The SRAM hurts a bit more.  For 32MB (32-bit wide), we're looking at maybe $15.

Such largisch SRAM is expensive, and you need several Chips,  SDRAM  would be better solution, as several MCUs have already the requiered Interface.

[Jason]

Such largisch SRAM is expensive, and you need several Chips,  SDRAM  would be better solution, as several MCUs have already the requiered Interface.

You are right, and indeed I was quoting SDRAM prices.  I just edited my post to reflect this.

[Wandering Albatross]

How about using thermogenerators to power wireless and cooling fan or a peltier? Once programmed via USB then they only need to connect to a power source.
See micropelt.

[marked]

earlier today I was pointed in the direction of Xilinx Zynq 7000 EPP which are ARM processors with an FPGA on die, and including an accelerated SHA256 hash engine. However I couldn't determine what level the FPGA matched at.

Anybody seen this, as I've been informed a european company is doing something in this region with lots of chips on a board? I don't have any other details beyond the chip.

marked

[rjk]

How about using thermogenerators to power wireless and cooling fan or a peltier? Once programmed via USB then they only need to connect to a power source.
See micropelt.

Peltier chips are able to cool things well, but they suck up enormous amounts of energy and spit out a heck of a lot of heat.

[TheSeven]

watching

[wondermine]

Why not add a USB controller (controller IC plus socket available for not more than $4 and maybe 1 square inch of board space)?  USB host mode gives you a lot of flexibility to add any device you can find or write a driver for in the future.

You can get cheap LCD displays on eBay for around $4 for a 16x2 model.  Of course you'll need some headers to mount it, but that shouldn't add more than another $2 or $3 to the price tag.

Same thing goes for an SD card socket (or microSD if you want to reduce the board space required).  Around $3 is all it costs for the socket and you don't need any other support chips that you don't already have for other circuitry.

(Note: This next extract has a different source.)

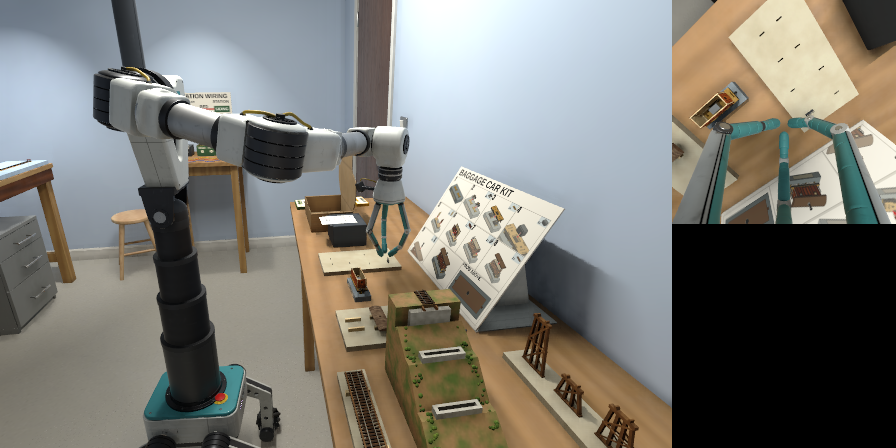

What other peripherals?  Oh, an ethernet port.  Microchip makes some suitable controller chips for about $4 (SPI interface).  Add a socket for under $2.

The board, as advertised, already has USB and Ethernet functionality and connectivity with the firmware.

Yes, perhaps an expansion card with LCD capability could be arranged, no they are not that expensive.  Perhaps I will add a communications port for peripherals that can be purchased seperately on these counts (LCD, SD, etc.) without having to include them in the project and make the whole thing more expensive.  I will not, however, impose features on people.  It will be barebones, then will have the capability to expand with whatever fancy parts you'd like to have.